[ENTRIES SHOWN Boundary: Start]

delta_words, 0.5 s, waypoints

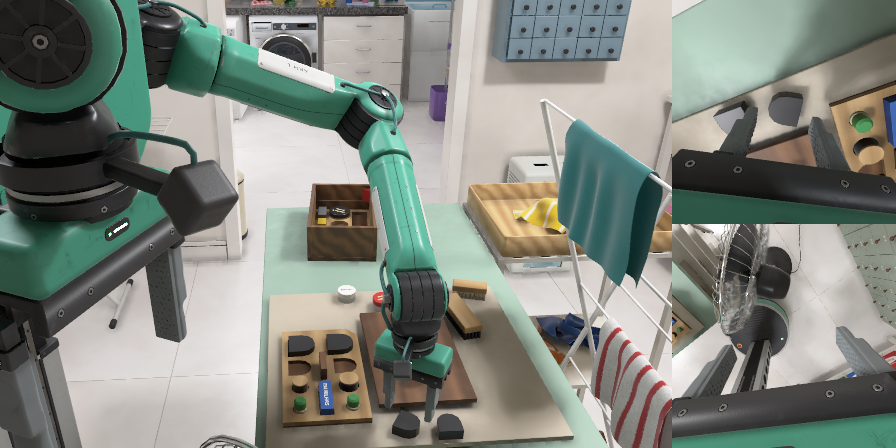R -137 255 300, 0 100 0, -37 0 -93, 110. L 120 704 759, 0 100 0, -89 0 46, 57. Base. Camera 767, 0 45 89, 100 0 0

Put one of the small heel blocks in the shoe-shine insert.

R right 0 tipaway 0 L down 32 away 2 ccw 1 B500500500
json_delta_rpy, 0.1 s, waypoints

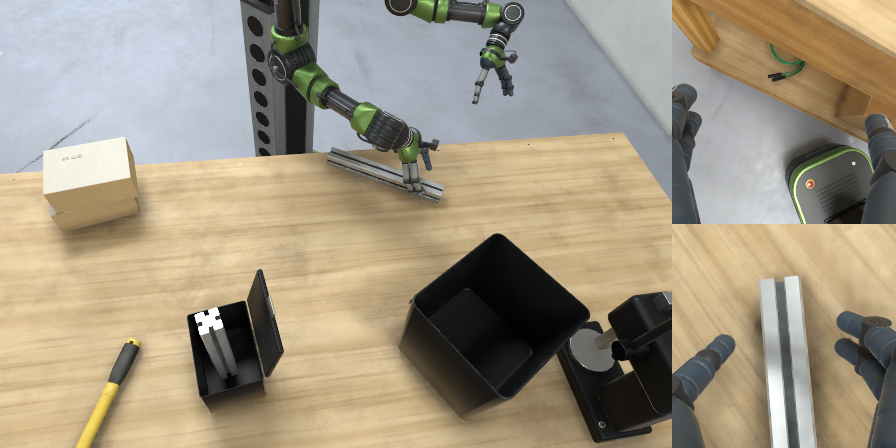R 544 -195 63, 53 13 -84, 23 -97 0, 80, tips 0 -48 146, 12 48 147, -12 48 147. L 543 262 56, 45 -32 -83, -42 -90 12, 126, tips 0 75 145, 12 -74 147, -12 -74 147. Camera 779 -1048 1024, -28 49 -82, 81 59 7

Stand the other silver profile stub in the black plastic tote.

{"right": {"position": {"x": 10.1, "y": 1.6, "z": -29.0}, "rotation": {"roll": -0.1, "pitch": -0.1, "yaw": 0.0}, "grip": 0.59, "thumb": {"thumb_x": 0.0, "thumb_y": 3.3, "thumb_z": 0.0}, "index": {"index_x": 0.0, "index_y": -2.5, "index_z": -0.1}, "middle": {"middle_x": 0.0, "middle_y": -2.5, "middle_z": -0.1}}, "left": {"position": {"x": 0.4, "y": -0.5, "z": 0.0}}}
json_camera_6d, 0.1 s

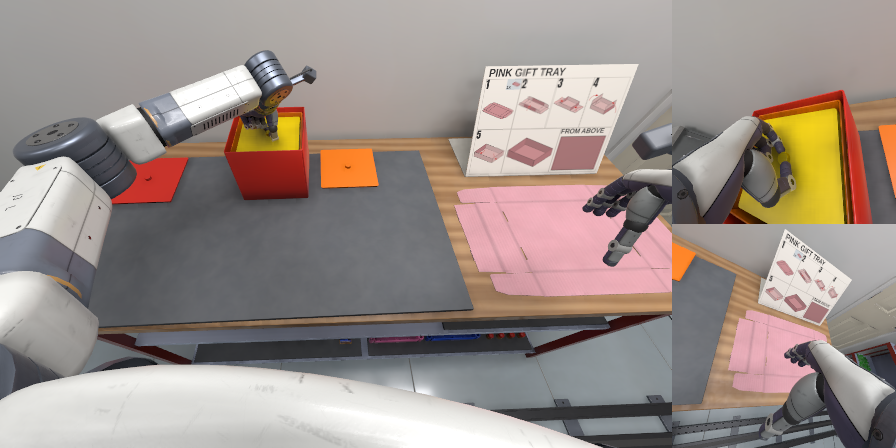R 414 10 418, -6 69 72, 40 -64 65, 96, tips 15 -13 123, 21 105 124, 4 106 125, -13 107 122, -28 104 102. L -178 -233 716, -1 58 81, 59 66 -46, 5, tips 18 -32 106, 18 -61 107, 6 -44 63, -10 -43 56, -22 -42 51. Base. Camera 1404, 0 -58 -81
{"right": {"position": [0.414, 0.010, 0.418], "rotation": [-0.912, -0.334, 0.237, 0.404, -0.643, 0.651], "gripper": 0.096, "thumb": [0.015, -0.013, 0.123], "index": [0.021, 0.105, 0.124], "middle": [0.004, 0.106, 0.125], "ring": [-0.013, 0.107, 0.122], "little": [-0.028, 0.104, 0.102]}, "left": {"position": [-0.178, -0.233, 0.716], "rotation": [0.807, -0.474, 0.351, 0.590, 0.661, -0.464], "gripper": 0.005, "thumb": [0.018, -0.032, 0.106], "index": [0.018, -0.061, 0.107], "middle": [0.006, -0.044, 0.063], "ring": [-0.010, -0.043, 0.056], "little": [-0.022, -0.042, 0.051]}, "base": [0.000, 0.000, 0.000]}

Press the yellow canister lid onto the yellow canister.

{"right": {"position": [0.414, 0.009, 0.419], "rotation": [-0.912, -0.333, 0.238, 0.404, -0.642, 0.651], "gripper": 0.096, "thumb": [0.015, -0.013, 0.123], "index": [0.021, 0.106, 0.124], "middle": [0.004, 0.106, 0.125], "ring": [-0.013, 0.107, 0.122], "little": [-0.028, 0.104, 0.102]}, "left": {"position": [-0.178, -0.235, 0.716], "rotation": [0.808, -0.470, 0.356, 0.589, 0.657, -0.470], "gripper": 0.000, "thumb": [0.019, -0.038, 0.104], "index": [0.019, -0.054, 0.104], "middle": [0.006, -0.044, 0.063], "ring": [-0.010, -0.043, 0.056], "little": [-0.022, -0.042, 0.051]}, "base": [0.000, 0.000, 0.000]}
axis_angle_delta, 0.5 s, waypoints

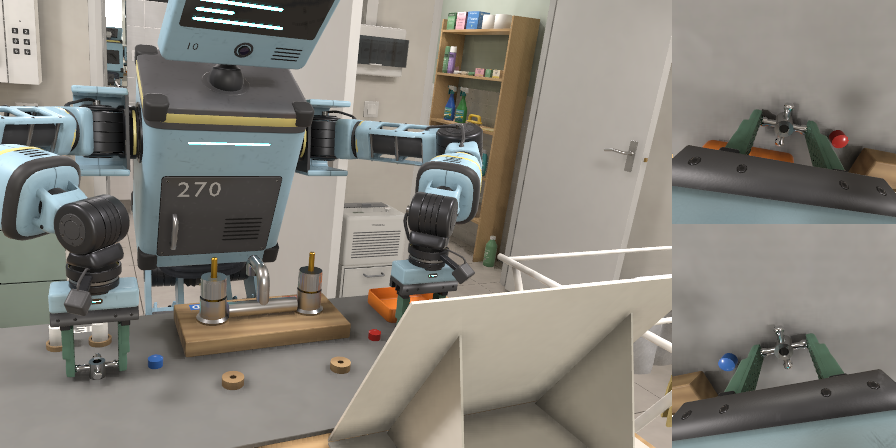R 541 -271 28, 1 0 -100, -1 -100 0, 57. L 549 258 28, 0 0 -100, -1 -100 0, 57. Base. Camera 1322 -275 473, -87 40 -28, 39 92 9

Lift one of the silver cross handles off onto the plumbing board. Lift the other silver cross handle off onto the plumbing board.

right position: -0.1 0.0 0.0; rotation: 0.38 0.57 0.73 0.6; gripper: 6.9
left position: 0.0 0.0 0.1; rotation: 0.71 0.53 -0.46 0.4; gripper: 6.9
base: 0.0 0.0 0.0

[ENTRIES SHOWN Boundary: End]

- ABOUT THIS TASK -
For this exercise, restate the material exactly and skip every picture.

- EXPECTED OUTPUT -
delta_words, 0.5 s, waypoints

R -137 255 300, 0 100 0, -37 0 -93, 110. L 120 704 759, 0 100 0, -89 0 46, 57. Base. Camera 767, 0 45 89, 100 0 0

Put one of the small heel blocks in the shoe-shine insert.

R right 0 tipaway 0 L down 32 away 2 ccw 1 B500500500
json_delta_rpy, 0.1 s, waypoints

R 544 -195 63, 53 13 -84, 23 -97 0, 80, tips 0 -48 146, 12 48 147, -12 48 147. L 543 262 56, 45 -32 -83, -42 -90 12, 126, tips 0 75 145, 12 -74 147, -12 -74 147. Camera 779 -1048 1024, -28 49 -82, 81 59 7

Stand the other silver profile stub in the black plastic tote.

{"right": {"position": {"x": 10.1, "y": 1.6, "z": -29.0}, "rotation": {"roll": -0.1, "pitch": -0.1, "yaw": 0.0}, "grip": 0.59, "thumb": {"thumb_x": 0.0, "thumb_y": 3.3, "thumb_z": 0.0}, "index": {"index_x": 0.0, "index_y": -2.5, "index_z": -0.1}, "middle": {"middle_x": 0.0, "middle_y": -2.5, "middle_z": -0.1}}, "left": {"position": {"x": 0.4, "y": -0.5, "z": 0.0}}}
json_camera_6d, 0.1 s

R 414 10 418, -6 69 72, 40 -64 65, 96, tips 15 -13 123, 21 105 124, 4 106 125, -13 107 122, -28 104 102. L -178 -233 716, -1 58 81, 59 66 -46, 5, tips 18 -32 106, 18 -61 107, 6 -44 63, -10 -43 56, -22 -42 51. Base. Camera 1404, 0 -58 -81
{"right": {"position": [0.414, 0.010, 0.418], "rotation": [-0.912, -0.334, 0.237, 0.404, -0.643, 0.651], "gripper": 0.096, "thumb": [0.015, -0.013, 0.123], "index": [0.021, 0.105, 0.124], "middle": [0.004, 0.106, 0.125], "ring": [-0.013, 0.107, 0.122], "little": [-0.028, 0.104, 0.102]}, "left": {"position": [-0.178, -0.233, 0.716], "rotation": [0.807, -0.474, 0.351, 0.590, 0.661, -0.464], "gripper": 0.005, "thumb": [0.018, -0.032, 0.106], "index": [0.018, -0.061, 0.107], "middle": [0.006, -0.044, 0.063], "ring": [-0.010, -0.043, 0.056], "little": [-0.022, -0.042, 0.051]}, "base": [0.000, 0.000, 0.000]}

Press the yellow canister lid onto the yellow canister.

{"right": {"position": [0.414, 0.009, 0.419], "rotation": [-0.912, -0.333, 0.238, 0.404, -0.642, 0.651], "gripper": 0.096, "thumb": [0.015, -0.013, 0.123], "index": [0.021, 0.106, 0.124], "middle": [0.004, 0.106, 0.125], "ring": [-0.013, 0.107, 0.122], "little": [-0.028, 0.104, 0.102]}, "left": {"position": [-0.178, -0.235, 0.716], "rotation": [0.808, -0.470, 0.356, 0.589, 0.657, -0.470], "gripper": 0.000, "thumb": [0.019, -0.038, 0.104], "index": [0.019, -0.054, 0.104], "middle": [0.006, -0.044, 0.063], "ring": [-0.010, -0.043, 0.056], "little": [-0.022, -0.042, 0.051]}, "base": [0.000, 0.000, 0.000]}
axis_angle_delta, 0.5 s, waypoints

R 541 -271 28, 1 0 -100, -1 -100 0, 57. L 549 258 28, 0 0 -100, -1 -100 0, 57. Base. Camera 1322 -275 473, -87 40 -28, 39 92 9

Lift one of the silver cross handles off onto the plumbing board. Lift the other silver cross handle off onto the plumbing board.

right position: -0.1 0.0 0.0; rotation: 0.38 0.57 0.73 0.6; gripper: 6.9
left position: 0.0 0.0 0.1; rotation: 0.71 0.53 -0.46 0.4; gripper: 6.9
base: 0.0 0.0 0.0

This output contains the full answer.